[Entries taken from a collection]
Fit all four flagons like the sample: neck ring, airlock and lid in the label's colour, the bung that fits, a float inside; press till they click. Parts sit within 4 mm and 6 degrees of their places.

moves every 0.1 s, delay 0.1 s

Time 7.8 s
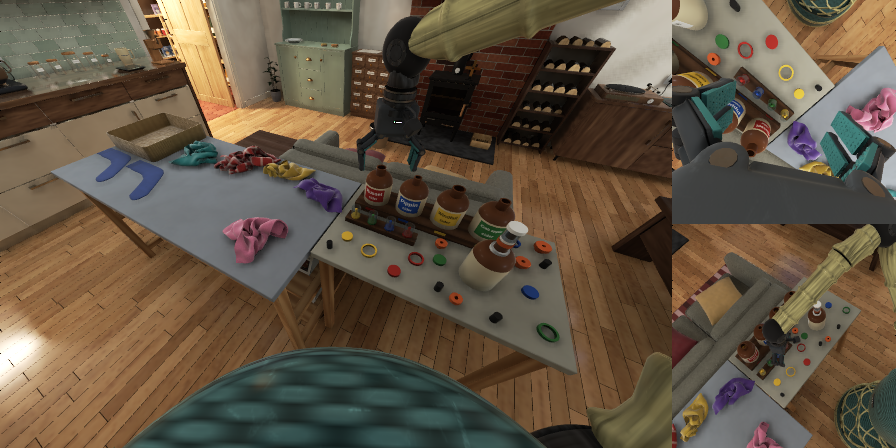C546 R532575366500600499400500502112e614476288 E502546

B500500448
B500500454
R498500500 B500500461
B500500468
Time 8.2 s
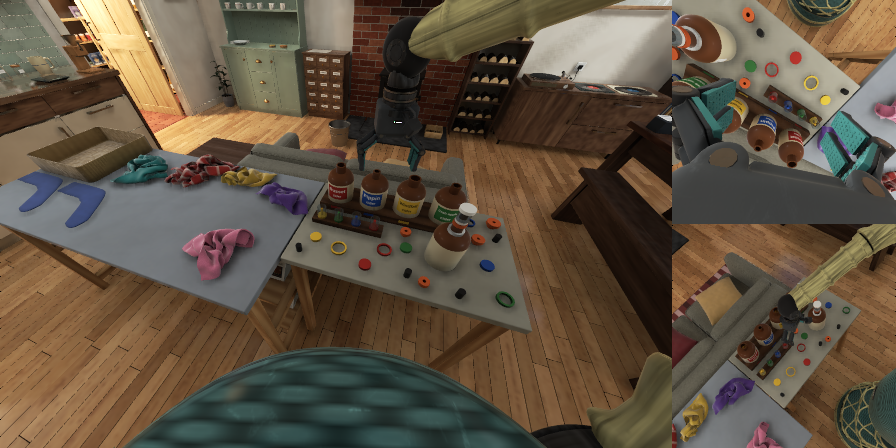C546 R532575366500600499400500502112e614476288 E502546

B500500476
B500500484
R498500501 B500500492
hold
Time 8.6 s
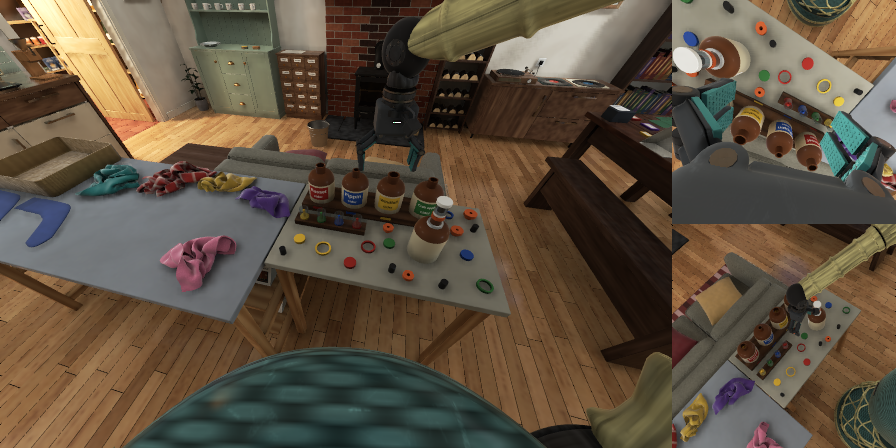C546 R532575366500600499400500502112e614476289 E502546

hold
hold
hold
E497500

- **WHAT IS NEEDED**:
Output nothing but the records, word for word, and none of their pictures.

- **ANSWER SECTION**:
Fit all four flagons like the sample: neck ring, airlock and lid in the label's colour, the bung that fits, a float inside; press till they click. Parts sit within 4 mm and 6 degrees of their places.

moves every 0.1 s, delay 0.1 s

Time 7.8 s
C546 R532575366500600499400500502112e614476288 E502546

B500500448
B500500454
R498500500 B500500461
B500500468
Time 8.2 s
C546 R532575366500600499400500502112e614476288 E502546

B500500476
B500500484
R498500501 B500500492
hold
Time 8.6 s
C546 R532575366500600499400500502112e614476289 E502546

hold
hold
hold
E497500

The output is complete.